Side by side, they rode beneath storm-laden clouds, up the great drive to the peregrine-flanked gates.
Beneath the stone escutcheon bearing the Franchot arms, those gates stood open.
“Odd,” Struan said.
Calum drew up the bay hack, twisted in his saddle and searched for the gatekeeper. The door to his quarters also stood open. “Probably means nothing.” He looked at Struan again. Unspoken was the thought that they did not know what awaited them at Franchot Castle.
“Pippa will not have told him,” Struan said.
“No.”
“We will hold to the tale that you rode out to meet me and I’d had difficulty on my travels from Dorset.”
Calum knew how Struan detested falsehood. “Thank you,” he told him. “I cannot give her up, Struan. I cannot.”
“And I must make certain all goes well for Ella and Max.

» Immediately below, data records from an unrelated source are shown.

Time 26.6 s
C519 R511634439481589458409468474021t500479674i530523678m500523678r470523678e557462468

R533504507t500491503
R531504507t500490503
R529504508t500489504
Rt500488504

So we both have reasons to return.” Struan urged his mount onward.
Calum fell in with his friend. “Franchot is innocent in whatever plot took place here.”
“He is a bad man.”
“Yes, but he is guilty of no crime against me other than having been used.”
“So”—Struan looked sideways, and in the gray, early morning light, his lean face was starkly somber—“you have decided to leave him with everything you believe is yours?”
The day and two nights since Calum had left this place had been the longest in his life, and they had taught him a great deal. He said, “Everything but Pippa.”
Struan smiled. “I do believe you shall have her. What woman could resist a man prepared to give up his claim to so much in exchange for her hand?”
Calum faced the castle.
“If
I can persuade her to believe I want only her. And if she does want me.”
They broke from the avenue of trees to the rise before the great entrance.
Struan pulled up once more and wheeled. “Who is that?” He referred to a figure dashing down wide steps from open double doors. “All is not well here.”